#51 How to make your code 80 times faster

Python Bytes - A podcast by Michael Kennedy and Brian Okken - Luni

This episode is brought to you by Datadog: pythonbytes.fm/datadog

Brian #1: Exploring United States Policing Data with Python

How to take a publicly available data set and, using jupyter, ipython, matplotlib, numpy, pandas, and scipy:
- ask questions of the data and get answers
- visualize results with plots
- fill in and/or remove blank data
The example is interesting, and easy to follow. It doesn’t explain all the code, just shows it. You can go look that stuff up later.
A few notes as I worked through half of the example:
- pip install scipy
- step 1.7 plt.show()
- end of 2.3, don't need .to_html().replace('\n','')
- Use shift-enter to run a cell
I’m concerned with the validity of the results due to the dropping of rows with missing data. Some columns aren’t used for some questions, so for those purposes, the data shouldn’t be abandoned.
Still a very nice tutorial.

Michael #2: How to make your code 80 times faster

Often hear people who are happy because PyPy makes their code 2 times faster or so. Here is a short personal story which shows PyPy can go well beyond that.
Evolutionary algorithms: the ambitious plan was to automatically evolve a logic which could control a (simulated) quadcopter
To drive the quadcopter, a Creature has a run_step method which runs at each delta_t
- inputs is a numpy array containing the desired setpoint and the current position on the Z axis;
- outputs is a numpy array containing the thrust to give to the motors. To start easy, all the 4 motors are constrained to have the same thrust
run_step is called at 100Hz
simply tried to run this code on CPython: ~6.15 seconds/generation
Then tried with PyPy 5.9: Ouch! We are ~5.5x slower than CPython. This was kind of expected: numpy is based on cpyext, which is infamously slow
first obvious step is to use numpypy instead of numpy: PyPy+numpy, and more than 2x faster than the original CPython
So, let's try to do better. As usual, the first thing to do is to profile and see where we spend most of the time.
we know that the matrix is small, and always of the same shape.

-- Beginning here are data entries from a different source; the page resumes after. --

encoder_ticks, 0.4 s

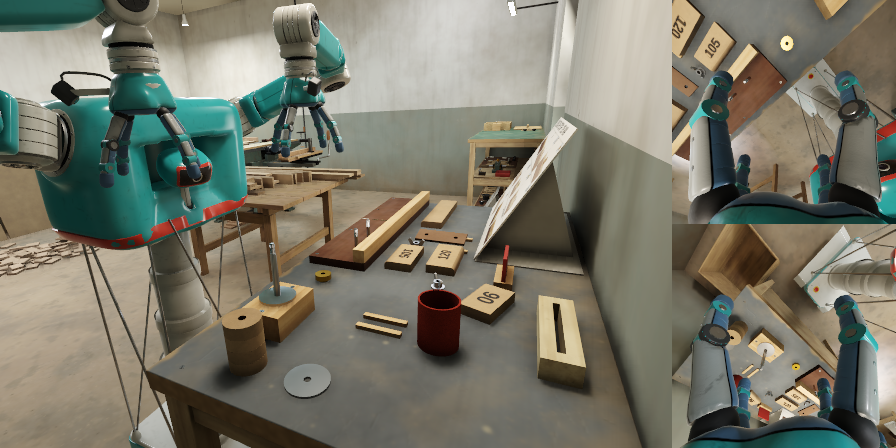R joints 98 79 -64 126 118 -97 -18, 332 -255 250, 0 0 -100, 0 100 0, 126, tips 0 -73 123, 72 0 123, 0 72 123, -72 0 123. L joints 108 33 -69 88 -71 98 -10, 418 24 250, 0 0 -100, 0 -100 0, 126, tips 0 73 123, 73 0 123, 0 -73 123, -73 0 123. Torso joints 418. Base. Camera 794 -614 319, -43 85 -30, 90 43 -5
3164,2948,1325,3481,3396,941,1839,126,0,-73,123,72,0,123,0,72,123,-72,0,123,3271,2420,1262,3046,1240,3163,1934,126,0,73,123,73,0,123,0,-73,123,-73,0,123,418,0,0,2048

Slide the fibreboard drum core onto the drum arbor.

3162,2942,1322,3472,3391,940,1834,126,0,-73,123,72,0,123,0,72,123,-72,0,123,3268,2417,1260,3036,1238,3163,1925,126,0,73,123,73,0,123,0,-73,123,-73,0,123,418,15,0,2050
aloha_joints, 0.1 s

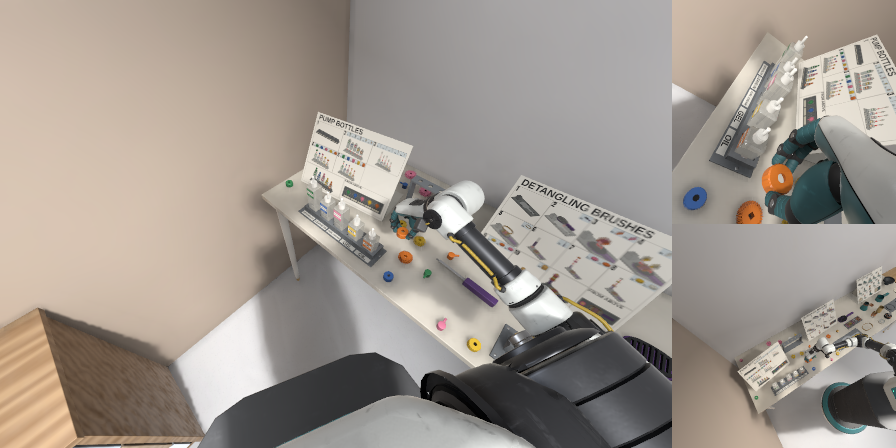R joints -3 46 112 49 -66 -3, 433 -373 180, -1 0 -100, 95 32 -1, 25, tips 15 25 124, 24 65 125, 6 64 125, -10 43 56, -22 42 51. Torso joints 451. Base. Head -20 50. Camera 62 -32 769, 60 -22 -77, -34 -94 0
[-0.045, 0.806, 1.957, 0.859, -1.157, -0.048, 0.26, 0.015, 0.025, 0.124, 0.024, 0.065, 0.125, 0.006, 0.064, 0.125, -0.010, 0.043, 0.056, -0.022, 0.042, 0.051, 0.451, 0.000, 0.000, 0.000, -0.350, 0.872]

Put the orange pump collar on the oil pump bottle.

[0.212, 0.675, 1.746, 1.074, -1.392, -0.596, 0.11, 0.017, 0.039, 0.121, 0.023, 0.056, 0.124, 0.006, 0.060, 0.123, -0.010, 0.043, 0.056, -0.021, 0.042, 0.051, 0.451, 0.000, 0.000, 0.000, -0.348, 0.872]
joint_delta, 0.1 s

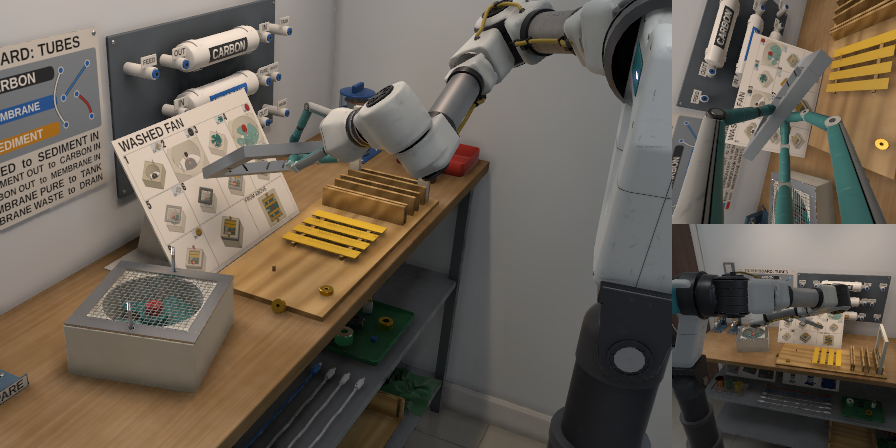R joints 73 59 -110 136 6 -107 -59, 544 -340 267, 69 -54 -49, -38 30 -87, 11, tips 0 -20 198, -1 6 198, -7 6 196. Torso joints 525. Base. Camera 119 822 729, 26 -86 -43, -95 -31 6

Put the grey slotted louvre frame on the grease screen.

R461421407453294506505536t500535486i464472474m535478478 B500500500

So, let's unroll the loop manually
Tada: This is around 80 (eighty) times faster than the original CPython+numpy implementation, and around 35-40x faster than the naive PyPy+numpypy one

Brian #3: Giving Open-Source Projects Life After a Developer's Death

Michael #4: Solar Powered Internet Connected Lawn Sprinkler Project

via listener suggestion / written: Lenin
a little project with Adafruit’s Feather HUZZAH board and MicroPython
Combines with Home Assistant
Mostly based on AdaFruit, they have a detailed list of the hardware used.
based on the MQTT protocol, which is a Client-Server Internet of Things connectivity protocol, comes with micropython
Nice references back to AdaFruit tutorials
Talk Python #108: MicroPython and Open Source Hardware at Adafruit: https://talkpython.fm/108

Brian #5: Some New Python Books

Python Tricks: A Buffet of Awesome Python Features
- by Dan Bader
Illustrated Guide to Python 3
- by Matt Harrison
While we’re at it, there are some older Python books that could use some review love. If you’ve read these, please leave a review. It helps more than you may realize.
- Python Testing with pytest, by Brian Okken
- Test-Driven Development with Python, by Harry Percival
- Two Scoops of Django, Daniel & Audrey Roy Greenfield

Michael #6: Anaconda Distribution 5.0 released

Over 100 packages have been updated or added to the distribution. JupyterLab alpha preview 0.27.0 is now included, and MKL has been updated to 2018.0.0.
The new version features all new compilers on macOS and Linux, providing substantial security and performance improvements.
Where possible, all build recipes are now using conda-forge as a base, via https://github.com/AnacondaRecipes.
A new channel, pkgs/main, has been added to defaults. The new channel is given top priority within defaults and holds packages built with the new compiler stack.
The new version of Anaconda Distribution now features more flexible dependency pinning.